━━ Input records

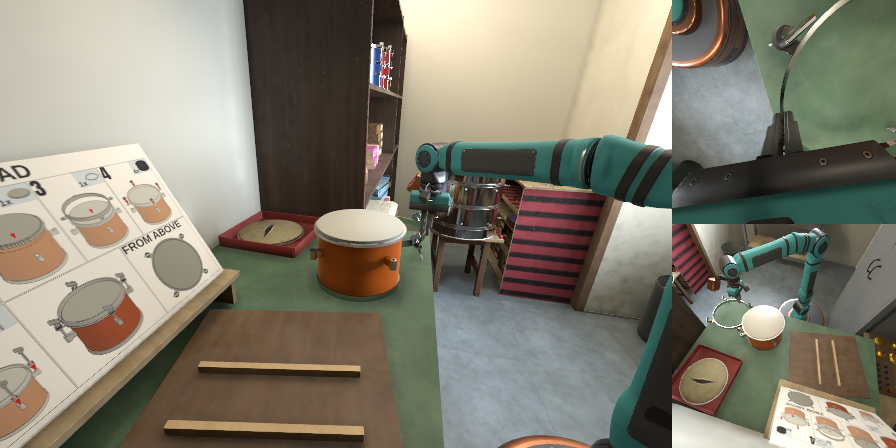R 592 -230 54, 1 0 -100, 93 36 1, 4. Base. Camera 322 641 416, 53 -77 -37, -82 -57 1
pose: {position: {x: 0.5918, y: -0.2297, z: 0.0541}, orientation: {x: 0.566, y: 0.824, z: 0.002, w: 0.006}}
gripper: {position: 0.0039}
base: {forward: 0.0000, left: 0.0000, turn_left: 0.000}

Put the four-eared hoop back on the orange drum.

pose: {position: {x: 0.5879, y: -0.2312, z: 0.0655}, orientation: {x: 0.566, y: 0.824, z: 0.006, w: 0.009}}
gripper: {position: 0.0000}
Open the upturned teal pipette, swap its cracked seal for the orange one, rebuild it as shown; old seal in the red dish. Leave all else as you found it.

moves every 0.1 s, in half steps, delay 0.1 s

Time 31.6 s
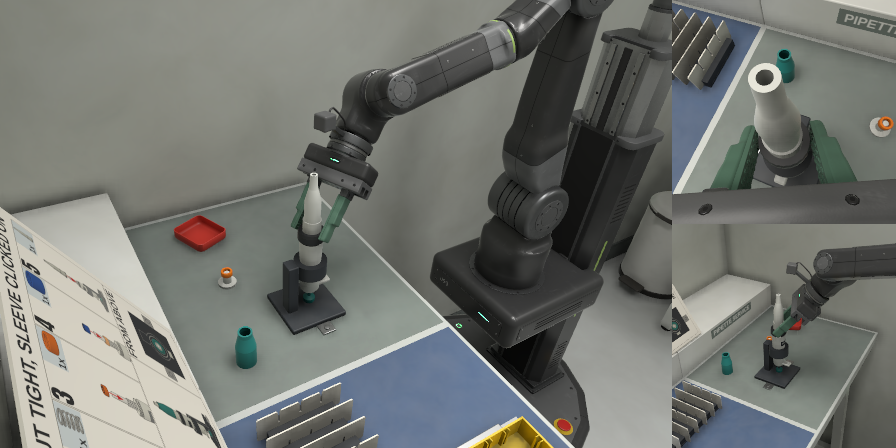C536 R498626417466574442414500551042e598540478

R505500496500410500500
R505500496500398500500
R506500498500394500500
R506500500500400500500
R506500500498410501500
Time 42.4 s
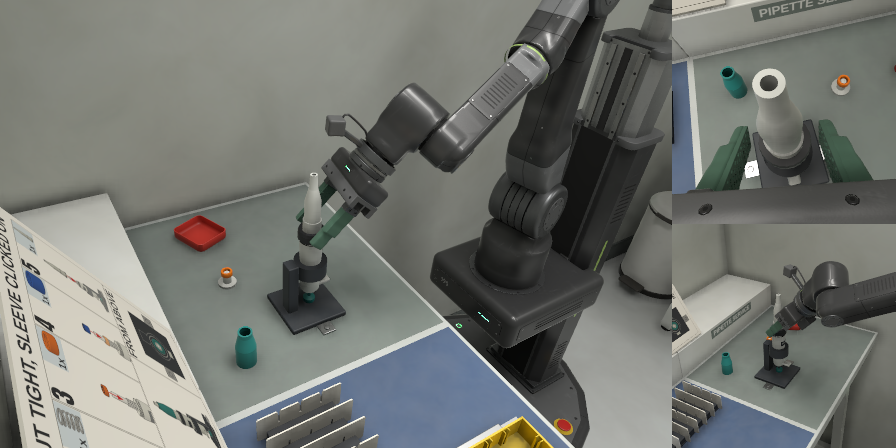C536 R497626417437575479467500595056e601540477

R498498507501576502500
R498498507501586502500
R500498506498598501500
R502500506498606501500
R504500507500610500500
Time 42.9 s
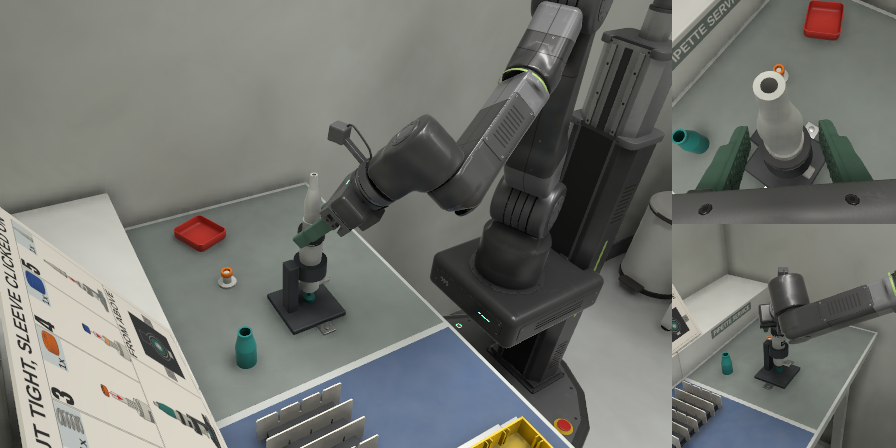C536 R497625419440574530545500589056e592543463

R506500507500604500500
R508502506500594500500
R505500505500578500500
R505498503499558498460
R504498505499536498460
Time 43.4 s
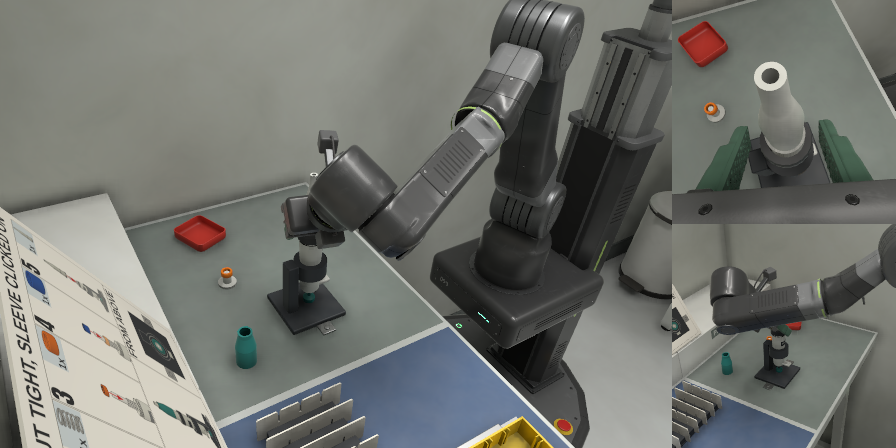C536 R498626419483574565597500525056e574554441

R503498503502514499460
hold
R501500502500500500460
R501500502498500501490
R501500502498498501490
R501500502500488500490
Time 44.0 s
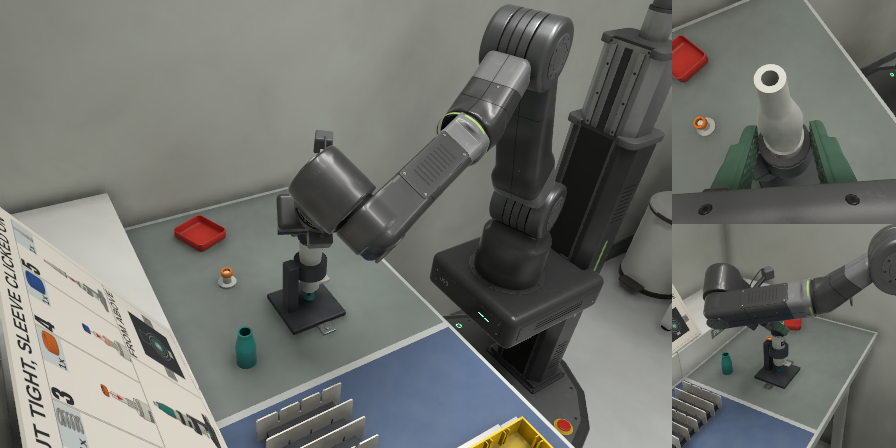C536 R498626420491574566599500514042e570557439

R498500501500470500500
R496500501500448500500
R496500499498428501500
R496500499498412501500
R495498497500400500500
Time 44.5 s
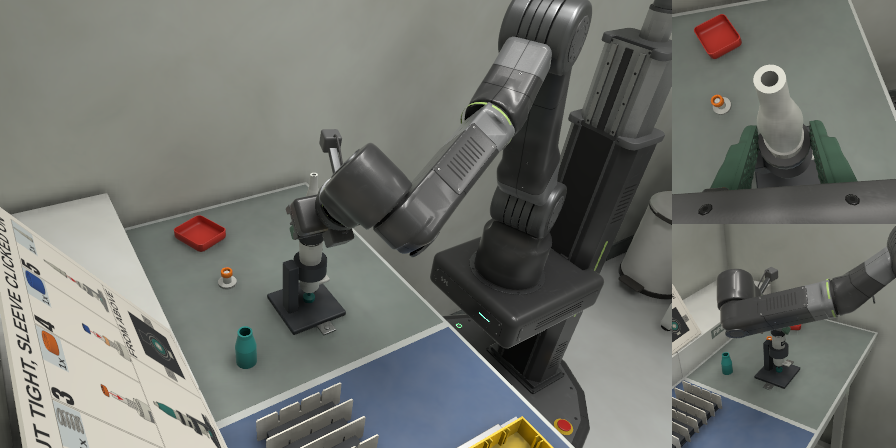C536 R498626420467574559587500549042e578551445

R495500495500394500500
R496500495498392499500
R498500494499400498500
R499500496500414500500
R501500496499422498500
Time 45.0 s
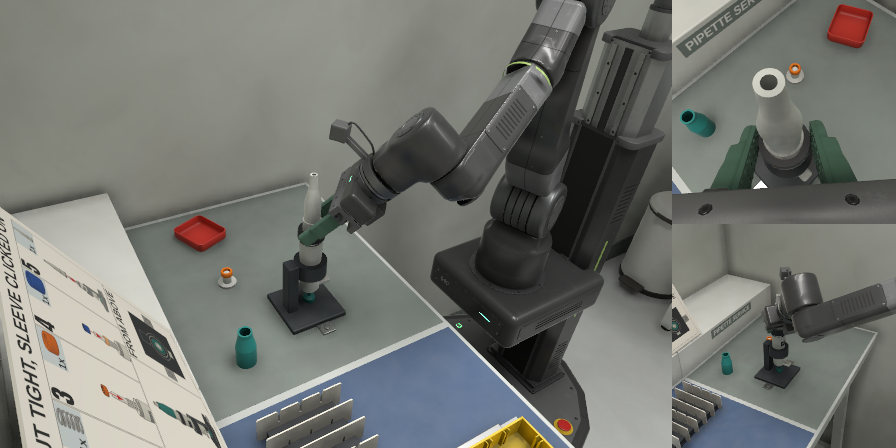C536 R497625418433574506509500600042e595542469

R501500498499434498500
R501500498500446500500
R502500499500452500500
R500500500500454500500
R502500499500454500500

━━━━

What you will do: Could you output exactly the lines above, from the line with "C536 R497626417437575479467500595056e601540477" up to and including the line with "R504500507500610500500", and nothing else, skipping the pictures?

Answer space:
C536 R497626417437575479467500595056e601540477

R498498507501576502500
R498498507501586502500
R500498506498598501500
R502500506498606501500
R504500507500610500500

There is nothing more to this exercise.